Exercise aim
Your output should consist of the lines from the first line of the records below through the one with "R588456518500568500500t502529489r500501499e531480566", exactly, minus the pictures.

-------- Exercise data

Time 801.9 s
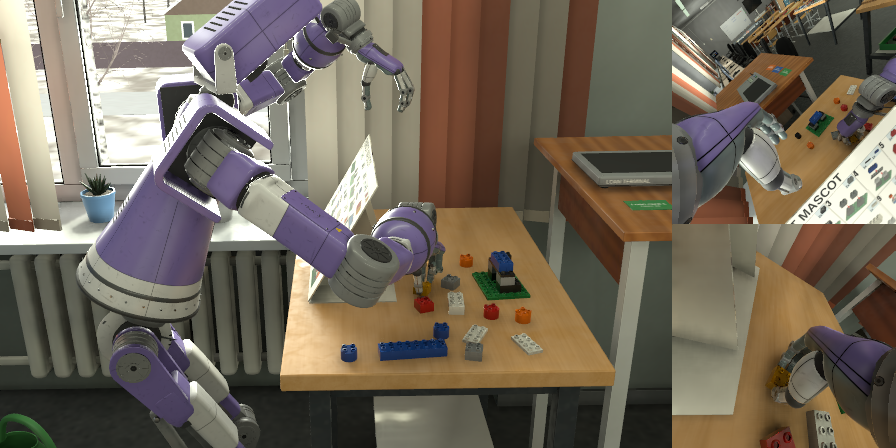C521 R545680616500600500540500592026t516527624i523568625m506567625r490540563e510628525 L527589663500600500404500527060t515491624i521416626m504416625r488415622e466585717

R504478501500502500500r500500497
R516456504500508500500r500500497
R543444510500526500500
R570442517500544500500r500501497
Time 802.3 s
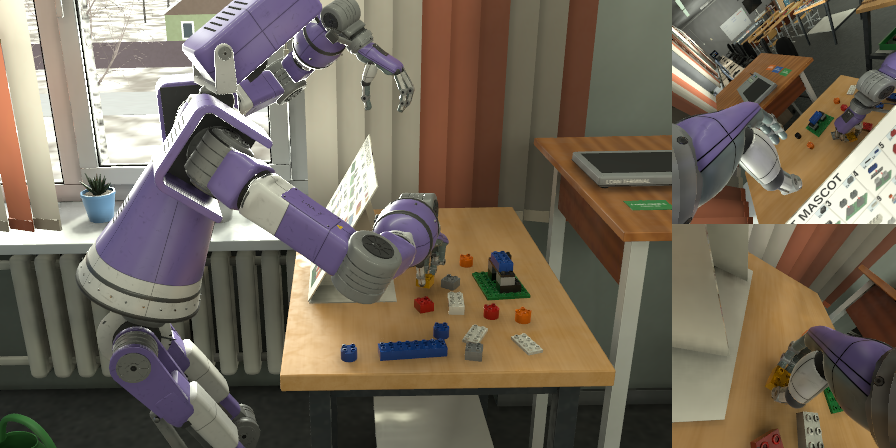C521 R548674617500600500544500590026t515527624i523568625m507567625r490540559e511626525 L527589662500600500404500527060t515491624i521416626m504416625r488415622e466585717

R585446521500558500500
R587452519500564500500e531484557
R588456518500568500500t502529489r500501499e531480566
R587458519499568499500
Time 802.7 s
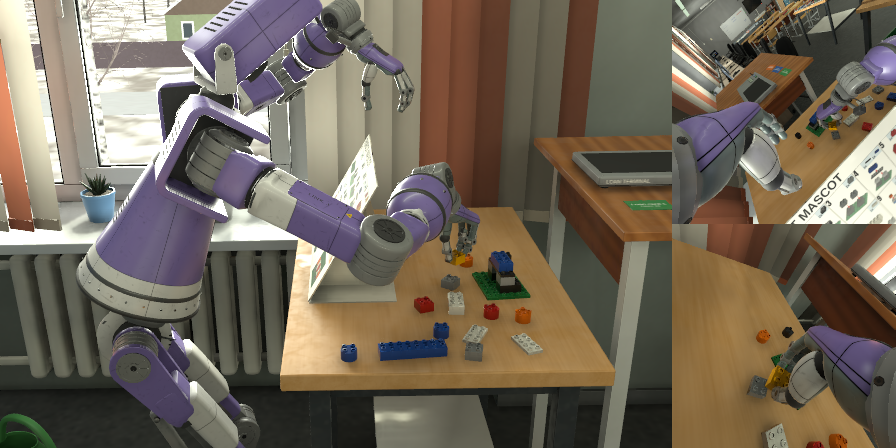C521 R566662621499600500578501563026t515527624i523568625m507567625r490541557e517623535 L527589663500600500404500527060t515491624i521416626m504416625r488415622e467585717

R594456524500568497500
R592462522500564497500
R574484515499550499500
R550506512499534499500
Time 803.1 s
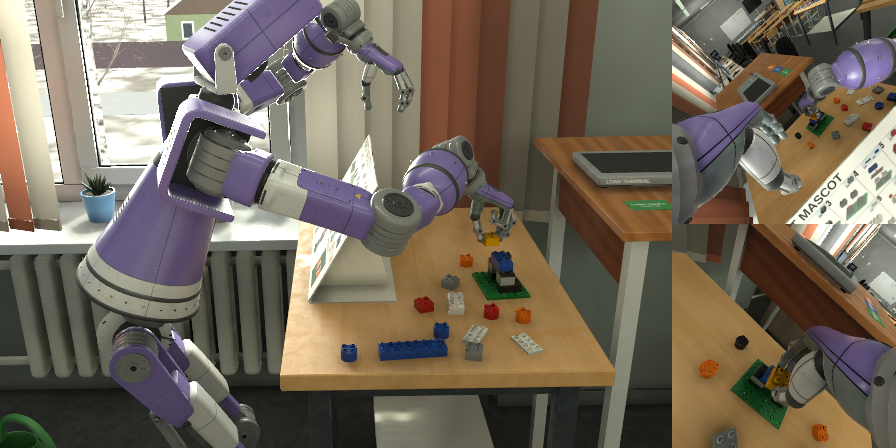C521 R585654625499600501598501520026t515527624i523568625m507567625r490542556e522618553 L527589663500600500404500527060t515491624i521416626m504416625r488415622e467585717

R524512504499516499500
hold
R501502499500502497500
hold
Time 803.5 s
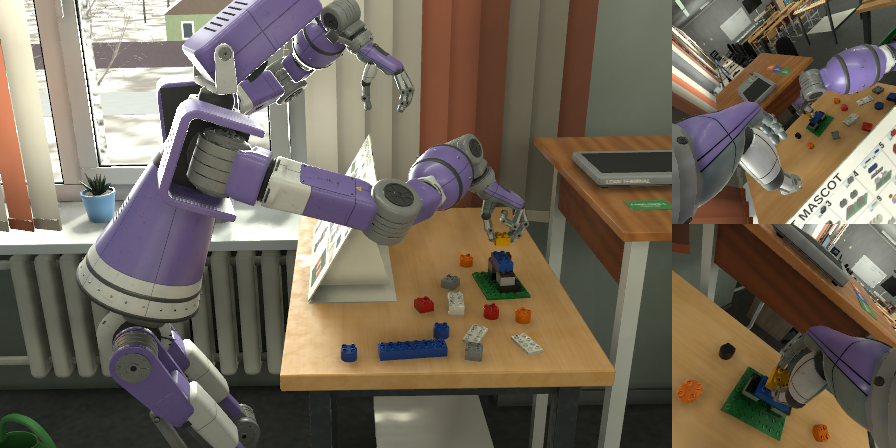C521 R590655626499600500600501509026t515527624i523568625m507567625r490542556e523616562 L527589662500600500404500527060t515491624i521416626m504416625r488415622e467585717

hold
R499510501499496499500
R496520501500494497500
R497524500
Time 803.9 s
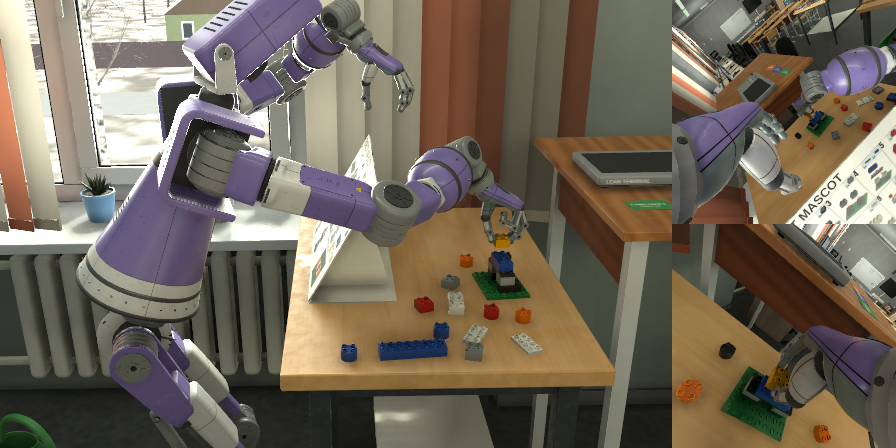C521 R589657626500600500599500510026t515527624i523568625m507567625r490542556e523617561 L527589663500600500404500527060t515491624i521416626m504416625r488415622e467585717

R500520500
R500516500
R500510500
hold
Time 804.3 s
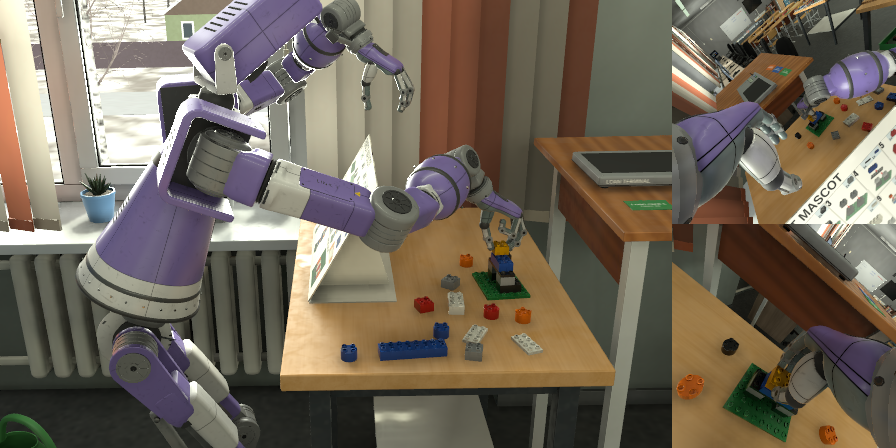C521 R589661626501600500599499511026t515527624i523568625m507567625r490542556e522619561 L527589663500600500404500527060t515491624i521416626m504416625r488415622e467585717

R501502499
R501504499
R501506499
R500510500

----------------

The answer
Time 801.9 s
C521 R545680616500600500540500592026t516527624i523568625m506567625r490540563e510628525 L527589663500600500404500527060t515491624i521416626m504416625r488415622e466585717

R504478501500502500500r500500497
R516456504500508500500r500500497
R543444510500526500500
R570442517500544500500r500501497
Time 802.3 s
C521 R548674617500600500544500590026t515527624i523568625m507567625r490540559e511626525 L527589662500600500404500527060t515491624i521416626m504416625r488415622e466585717

R585446521500558500500
R587452519500564500500e531484557
R588456518500568500500t502529489r500501499e531480566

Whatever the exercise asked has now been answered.